Economy still struggling to recover
NEW YORK (AP) - Wall Street retreated sharply yesterday on more signs of economic weakness and executive shake-ups at two major banks - reminders of the ongoing fallout from the credit crisis. The Dow Jones industrial average fell more than 130 points.
Two key economic reports indicated that the economy is still struggling. As expected, the Institute for Supply Management's manufacturing index for May showed its fourth straight monthly decline, while the Commerce Department said construction spending dipped in April for the sixth time in seven months due to a drop in home building.
The market drew no comfort from the ailing financial sector, either. As the financial system still contends with the aftermath of the nation's prolonged credit problems, Wachovia Corp. chief executive Ken Thompson was forced out yesterday, and Washington Mutual Inc. is taking the chairman role away from chief executive Kerry Killinger.
Mr. Thompson has become the third CEO of a major US financial institution to lose the top job as a result of the credit crisis.

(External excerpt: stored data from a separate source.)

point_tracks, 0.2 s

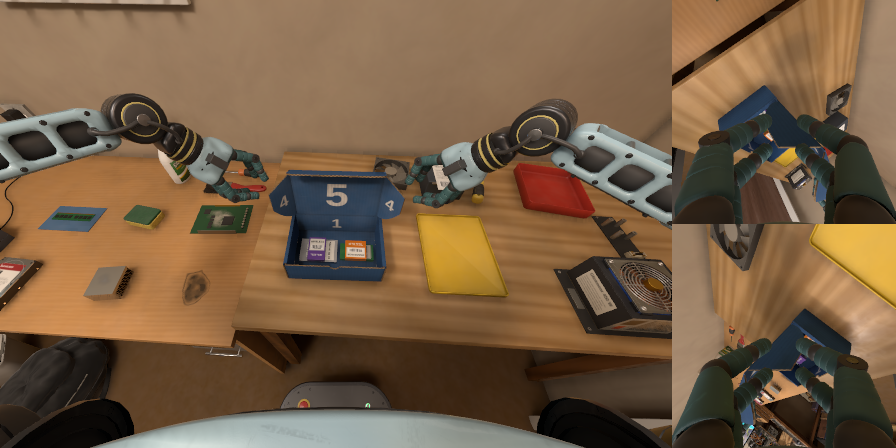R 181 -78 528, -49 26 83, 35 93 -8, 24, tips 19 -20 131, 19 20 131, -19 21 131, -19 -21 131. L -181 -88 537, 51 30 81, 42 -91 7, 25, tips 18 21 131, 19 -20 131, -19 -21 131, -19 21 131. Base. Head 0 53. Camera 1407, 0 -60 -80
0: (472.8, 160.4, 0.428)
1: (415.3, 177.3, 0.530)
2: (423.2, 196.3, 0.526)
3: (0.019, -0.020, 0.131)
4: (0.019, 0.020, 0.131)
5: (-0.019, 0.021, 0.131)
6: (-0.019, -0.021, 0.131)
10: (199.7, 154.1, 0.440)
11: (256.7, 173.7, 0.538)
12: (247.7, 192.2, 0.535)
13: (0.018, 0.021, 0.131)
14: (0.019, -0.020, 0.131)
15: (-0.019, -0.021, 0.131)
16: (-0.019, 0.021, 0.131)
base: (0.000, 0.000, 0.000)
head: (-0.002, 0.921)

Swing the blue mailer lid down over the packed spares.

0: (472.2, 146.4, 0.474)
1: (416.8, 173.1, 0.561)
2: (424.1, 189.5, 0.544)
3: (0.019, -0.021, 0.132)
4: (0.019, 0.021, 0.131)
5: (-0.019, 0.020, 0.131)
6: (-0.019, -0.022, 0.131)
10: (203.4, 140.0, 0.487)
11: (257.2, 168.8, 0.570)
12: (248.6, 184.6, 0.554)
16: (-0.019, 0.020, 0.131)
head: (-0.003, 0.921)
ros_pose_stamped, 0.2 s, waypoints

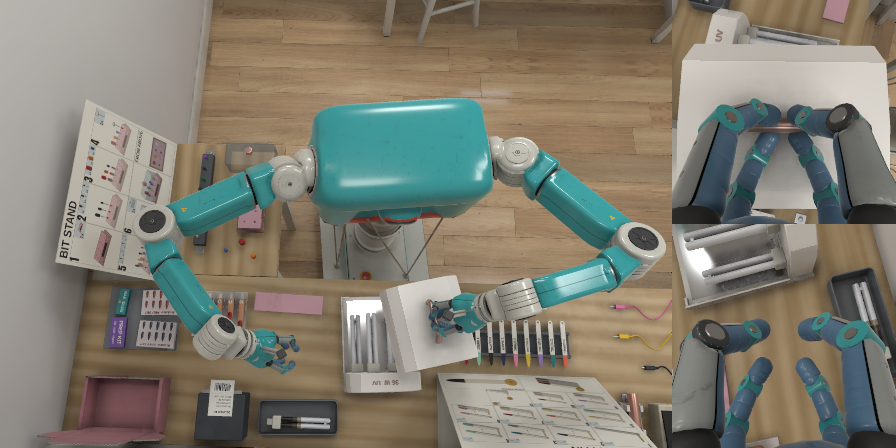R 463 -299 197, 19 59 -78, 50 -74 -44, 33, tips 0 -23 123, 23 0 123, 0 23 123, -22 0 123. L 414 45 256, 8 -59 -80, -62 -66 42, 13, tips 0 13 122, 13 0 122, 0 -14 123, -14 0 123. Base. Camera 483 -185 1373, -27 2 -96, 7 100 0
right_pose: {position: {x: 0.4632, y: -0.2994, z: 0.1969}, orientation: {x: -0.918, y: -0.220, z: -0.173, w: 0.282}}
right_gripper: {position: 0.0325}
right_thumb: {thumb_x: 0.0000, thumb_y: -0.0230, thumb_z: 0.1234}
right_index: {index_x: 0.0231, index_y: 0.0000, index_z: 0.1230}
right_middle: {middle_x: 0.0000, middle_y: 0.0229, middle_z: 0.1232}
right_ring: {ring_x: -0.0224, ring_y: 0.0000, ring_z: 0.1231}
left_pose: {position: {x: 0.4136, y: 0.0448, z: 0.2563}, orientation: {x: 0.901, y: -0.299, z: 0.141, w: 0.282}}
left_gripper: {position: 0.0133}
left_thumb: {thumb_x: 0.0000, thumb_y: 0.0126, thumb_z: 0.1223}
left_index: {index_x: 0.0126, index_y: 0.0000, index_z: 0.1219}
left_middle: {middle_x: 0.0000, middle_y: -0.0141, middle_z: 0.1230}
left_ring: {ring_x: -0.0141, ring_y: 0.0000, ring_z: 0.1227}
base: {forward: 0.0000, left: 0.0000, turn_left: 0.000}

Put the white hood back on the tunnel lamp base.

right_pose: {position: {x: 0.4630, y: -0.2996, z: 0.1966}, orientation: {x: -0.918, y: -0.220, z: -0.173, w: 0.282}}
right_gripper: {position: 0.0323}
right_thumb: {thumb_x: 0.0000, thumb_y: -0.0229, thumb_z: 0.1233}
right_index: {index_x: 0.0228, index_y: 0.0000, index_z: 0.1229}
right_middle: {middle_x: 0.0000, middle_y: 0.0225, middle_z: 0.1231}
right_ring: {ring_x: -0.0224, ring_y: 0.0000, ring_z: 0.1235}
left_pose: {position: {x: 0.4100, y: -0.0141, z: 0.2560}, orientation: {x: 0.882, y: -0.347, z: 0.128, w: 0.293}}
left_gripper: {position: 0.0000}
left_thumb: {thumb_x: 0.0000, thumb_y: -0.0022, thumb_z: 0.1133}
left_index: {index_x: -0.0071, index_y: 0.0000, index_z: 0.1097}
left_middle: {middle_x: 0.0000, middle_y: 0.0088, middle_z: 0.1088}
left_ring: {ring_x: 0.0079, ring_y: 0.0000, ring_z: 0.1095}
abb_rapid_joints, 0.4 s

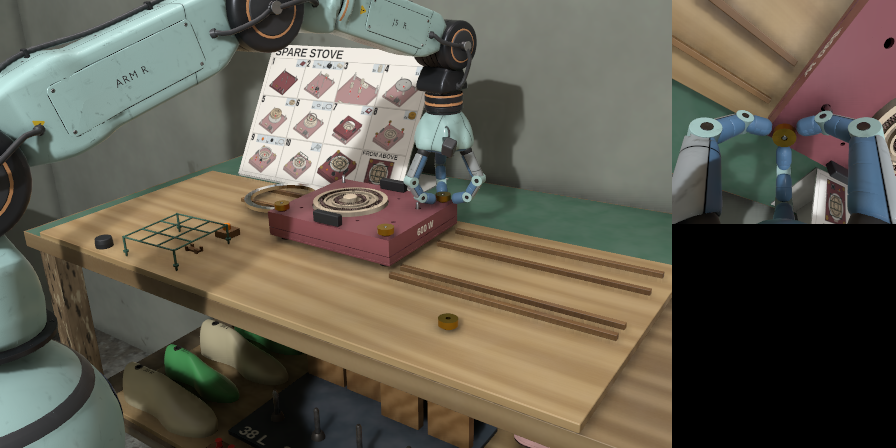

In addition, British lender Bradford & Bingley issued a poor financial outlook and said it is selling a 23 percent stake to a private equity firm, while the ratings agency Standard & Poor's Corp. (S&P) downgraded Merrill Lynch & Co., Morgan Stanley and Lehman Brothers Holdings Inc. and revised Banc of America Corp. and JPMorgan Chase & Co.'s outlooks to negative.
S&P's review of the financial sector suggested there could be more write-downs coming, though likely not as large as in recent quarters, and "further sharp deterioration" in mortgage loan portfolios and residential construction".
Brian Gendreau, investment strategist for ING Investment Management, said the markets have been "hypersensitive about anything to do with credit" in recent months, and the combination of the S&P cuts, the bank news and comments in an overseas speech by US Treasury Secretary Henry Paulson weighed on the market.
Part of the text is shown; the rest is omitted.